Much as the educator in me would like to imagine, history lessons won’t suffice in moving contemporary digital practice toward a location of radicalism. A critical reengagement of the material of our tools seems to be a more worthwhile endeavor. The ways in which we use software and hardware to create cultural material speak volumes about the intention of the maker and the willingness of that individual to take a stance against the material of monoculture. Instead of celebrating the access of iDevices for making pretty drawings and using monoculture social media as an artificial performance platform, an investment in progressive alternatives might be in order. To this end, I know few artists that use opensource software, build their own computers, or at the very least release their work under Creative Commons. I’ll reproach myself slightly for positioning this as some kind of merit badge of nerdiness. But the fact remains that the ease of piracy and/or pilfering volume licenses from academia have an effect on the way that these tools get used.

Adobe’s EULA for CS5

Whatever potential for subversion that might occur in using mass-market software is subsumed by the software rigidity. I’m constantly surprised by my own willingness to agree to End User License Agreements that I know full well compromise my freedom. This agreement not only constrains creative potential, it also dictates a specific aesthetic. Digital artists using excessive drop-shadow in Photoshop, or crowd-sourced models from Google SketchUp, turns into a convenient visual style. It seems as if the cultural capital that net art has coveted so consciously is slowly losing its metaphorical gold standard. In other words, because of the aesthetic motivations behind a potential subversion, the intention of the artist becomes clouded. When look becomes primary and content becomes secondary the potential for political activation becomes lost.

Perhaps the immediacy of creative tools has rendered critical inquiry into the need for those tools as insignificant (or moot). Instead tools are taken for granted, and as a result this entitlement breeds a homogenous aesthetic. For example, instead of figuring out how to modify, hack, or renegotiate available technology (i.e. an obsolete printer or gaming console), contemporary artists can simply pirate the latest version of ZBrush. Again, issues of access seem integral in refamiliarizing ourselves with a radical vernacular. What happens to the content of our media when we can pirate any software we need? What happens to our culture when open-source options seem alien or only for those with computer science degrees?

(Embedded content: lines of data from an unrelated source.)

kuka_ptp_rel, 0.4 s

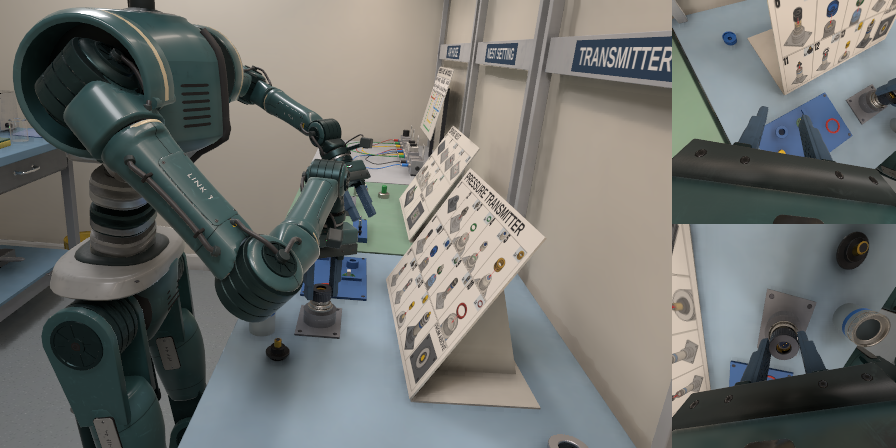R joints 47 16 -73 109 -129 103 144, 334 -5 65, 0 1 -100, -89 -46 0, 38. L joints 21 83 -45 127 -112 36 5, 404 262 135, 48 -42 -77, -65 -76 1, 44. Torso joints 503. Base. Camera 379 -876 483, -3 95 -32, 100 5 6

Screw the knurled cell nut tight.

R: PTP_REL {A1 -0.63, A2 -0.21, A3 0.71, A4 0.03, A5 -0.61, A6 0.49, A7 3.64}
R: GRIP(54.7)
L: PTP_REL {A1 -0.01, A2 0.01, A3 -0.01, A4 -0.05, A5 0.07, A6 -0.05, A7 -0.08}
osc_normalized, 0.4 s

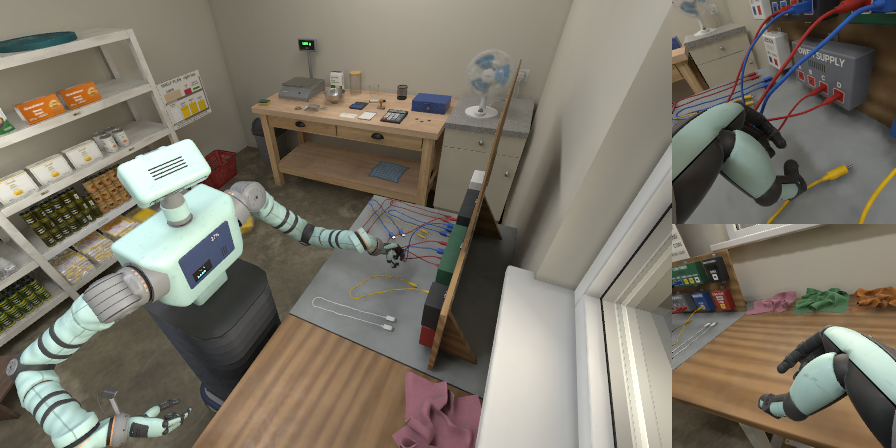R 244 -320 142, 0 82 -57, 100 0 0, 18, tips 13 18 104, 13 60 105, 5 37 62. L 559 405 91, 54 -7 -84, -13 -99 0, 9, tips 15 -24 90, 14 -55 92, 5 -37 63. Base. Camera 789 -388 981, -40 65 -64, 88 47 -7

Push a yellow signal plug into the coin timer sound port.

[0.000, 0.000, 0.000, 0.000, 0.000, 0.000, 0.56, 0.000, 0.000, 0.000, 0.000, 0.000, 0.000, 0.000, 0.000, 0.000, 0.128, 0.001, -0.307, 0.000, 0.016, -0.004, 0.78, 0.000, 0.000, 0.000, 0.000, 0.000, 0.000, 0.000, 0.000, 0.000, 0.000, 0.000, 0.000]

Perhaps, what I’m observing is a desire in contemporary net-based practices to diverge away from a hacker ethic that once informed a previous generation of new media artists. In some ways, 0-Day Art embodies a unique creative intersection between hacker culture and contemporary net art. As a result of this divergence, there is a noticeable political division between those interested in DEF CON and those going to Art Basel. The dwindling overlap between these potential communities has either migrated offline completely or gone into other fields (game development, e-journalism, music, etc.).

But why? Is the conflict here merely financial, or is there inherently an ideological divide between digital activism and digital creativity? The willingness of net-based practitioners to champion the flexibility and openness of the web must come also with a willingness to defend that openness at the cost of personal gain and/or success in the art world.

It’s clear that the impact of Aaron’s death is reaching far and wide to many different types of free information advocates, but to what extent his suicide will effect contemporary net art is still uncertain (if at all).  My hope is that Aaron’s sudden death, again tragic and profoundly dire, will inspire others to continue in his wake. I especially hope that this happens within the arts – where the debate of property, distribution, access, and potential profitability continue to create contentions and rifts amongst what once appeared to be a tight community of peers.